Here's some of what Shaviro says:

“Corporate Cannibal” is entirely consistent with Jones’ past experiments, and in fact pushes them to a new extreme. Our technologies have ramified and changed since the 1980s, and Jones has followed them by emerging as the new video flesh (in a manner that was prophesized by Cronenberg’s Videodrome, a film that came out at the same time as Jones’ greatest hits — the early/mid 1980s — but that today, in “Corporate Cannibal,” is no longer a matter of prophecy and science-fictional extrapolation, but simply one of sheer present actuality). In the video, Jones is frightening, ferocious, predatory, vampiric. She has become pure electronic pulse, materiality of the electronic medium (which we were always wrong to consider intangible, dematerialized, or disembodied) — and she will utterly devour and destroy (convert into more image, more electronic pulse, more of herself) whatever thinks it might be able to stand apart from the process.

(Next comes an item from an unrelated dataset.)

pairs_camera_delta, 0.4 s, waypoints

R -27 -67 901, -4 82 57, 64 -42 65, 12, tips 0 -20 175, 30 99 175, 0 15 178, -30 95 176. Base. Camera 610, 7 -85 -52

All this is made explicit in the lyrics to “Corporate Cannibal”: but conversely, these lyrics only have their extrarordinary effect because they have found the proper regime of images to make them operative. Jones’ voice is at first wheedling (”Pleased to meet you/ Pleased to have you on my plate”), before it turns stentorian, imperative, and threatening; and at the end of the song it modulates again, beyond words, into a predatory growl or snarl. She is telling us flatly that she will destory and devour us (”I’m a man-eating machine… Eat you like an animal… Every man, woman, and child is a target”). She is a vampire, but not a romantic one: rather, the song expresses Jones’ absolute identification with Capital as a vampiric force (remember that Marx long ago described capitalism as vampiric: “Capital is dead labor, which, vampire-like, lives only by sucking living labor, and lives the more, the more labor it sucks”). Jones sings: “I deal in the market… A closet full of faceless, nameless, pay-more-for-less emptiness… You’ll pay less tax but I will gain more back… I’ll consume my consumers.” Her lyrics absurdly juxtapose the cliches of corporate-speak (”Employer of the year”) with those of pulp horro (”Grandmaster of fear”). All this is set against a grinding, dissonant musical accompaniment, with harsh backbeats and shrieking guitars that are, however, more downbeat than metal (a number of blogs have compared the music to that of Massive Attack a decade ago, at the time of their album Mezzanine).

Go watch it, then read Shaviro's post in its entirety.